Segmentation provides incredible insights about the prospect and the customer. But, the effort and cost that go into segmentation is normally pretty high. How can marketers pursue customer segmentation relentlessly if there is no reliable way to measure its ROI?
There are many segmentation tools available in the market, but these tools merely automate the computing part. Without the marketer taking the effort to define the exercise properly, these tools serve no purpose. As a result, marketers face these key challenges when segmenting or profiling prospects or customers:
The multiplicity of social and other channels means that data on the potential prospects or customers is scattered all over the web. The first task in segmenting and profiling customers is to aggregate all data into a central console.
Clarity of goals.
So often marketers set out to segment the available pool of prospects or customers without clear objectives. The result is confusion and dilution of focus. Segmentation may be on revenue, profit, customer lifetime value or any other parameter, but it is important to decide on this beforehand.

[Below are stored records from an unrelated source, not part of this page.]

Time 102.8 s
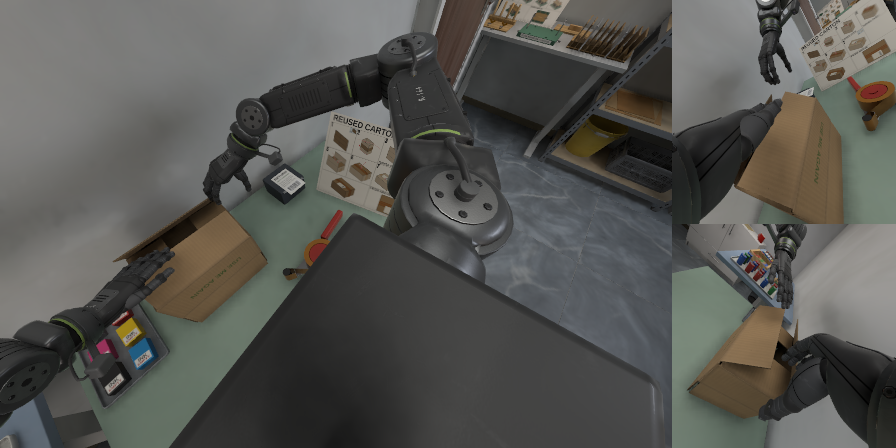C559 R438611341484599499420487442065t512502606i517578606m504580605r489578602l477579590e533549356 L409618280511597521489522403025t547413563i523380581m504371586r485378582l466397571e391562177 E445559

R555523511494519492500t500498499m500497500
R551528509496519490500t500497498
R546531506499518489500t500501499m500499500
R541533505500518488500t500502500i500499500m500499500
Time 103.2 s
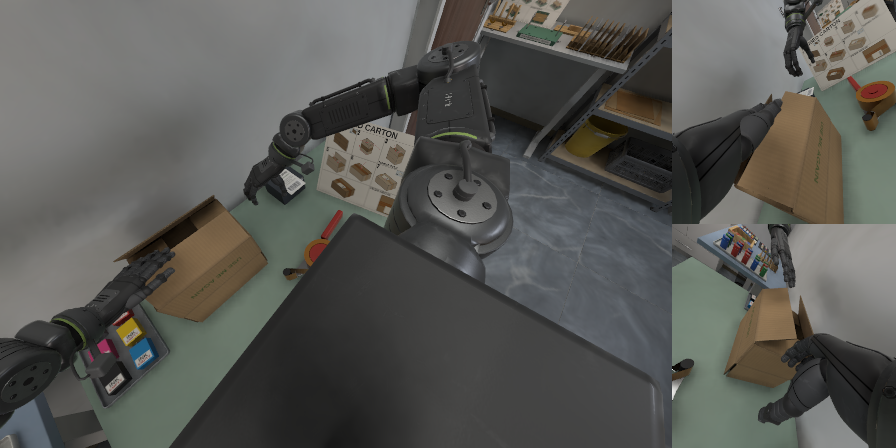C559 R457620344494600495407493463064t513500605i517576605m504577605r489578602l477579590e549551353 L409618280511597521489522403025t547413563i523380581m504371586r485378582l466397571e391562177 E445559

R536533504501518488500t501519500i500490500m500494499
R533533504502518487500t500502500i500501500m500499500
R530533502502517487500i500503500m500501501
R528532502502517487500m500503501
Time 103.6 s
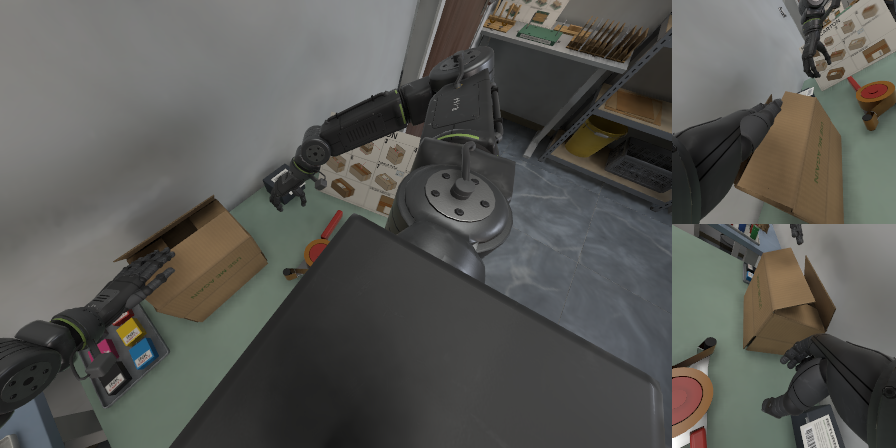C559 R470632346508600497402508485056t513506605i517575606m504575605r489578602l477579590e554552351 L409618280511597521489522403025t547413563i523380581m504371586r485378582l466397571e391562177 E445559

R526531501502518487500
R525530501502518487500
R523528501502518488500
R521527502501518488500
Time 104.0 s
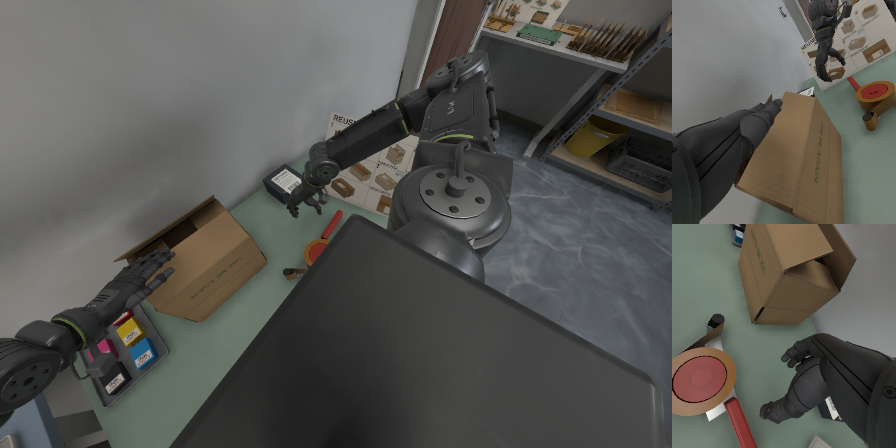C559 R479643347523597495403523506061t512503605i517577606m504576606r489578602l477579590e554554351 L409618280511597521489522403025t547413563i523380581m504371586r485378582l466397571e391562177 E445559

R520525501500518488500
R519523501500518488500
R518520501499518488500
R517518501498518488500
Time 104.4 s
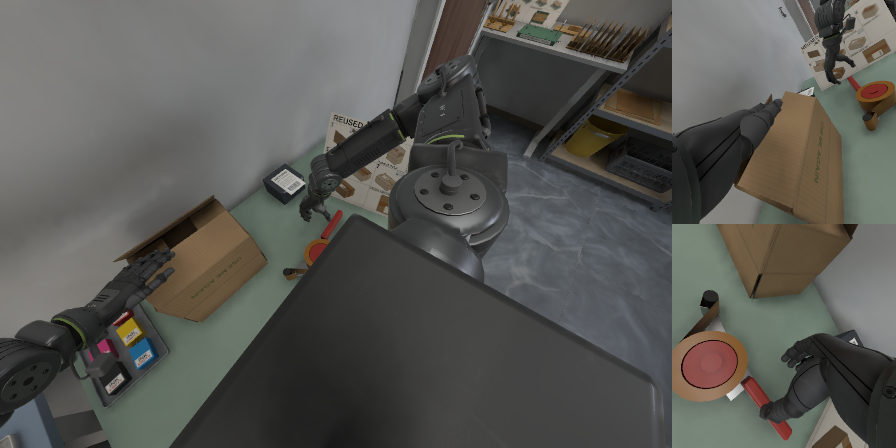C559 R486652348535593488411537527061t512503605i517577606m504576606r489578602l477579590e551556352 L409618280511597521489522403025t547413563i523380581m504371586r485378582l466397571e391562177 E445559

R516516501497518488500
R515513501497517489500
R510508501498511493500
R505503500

Analytic tools usually collect demographics, attitudes or preferences and behavior. But, this isn’t going to provide a complete picture. In most cases, it becomes important to understand why the prospect or the customer behaved the way they did. For instance, if the product was packaged in a different way, would the customer have behaved differently?
Undertaking the segmentation exercise is only one part of the overall challenge. Marketers face an even more pressing challenge in identifying the segments to prioritize engagement and then optimizing engagement strategies based on the identified segments. But at the end of the day, it’s imperative that marketers find a way to efficiently segment their customers in order to market their product or service effectively.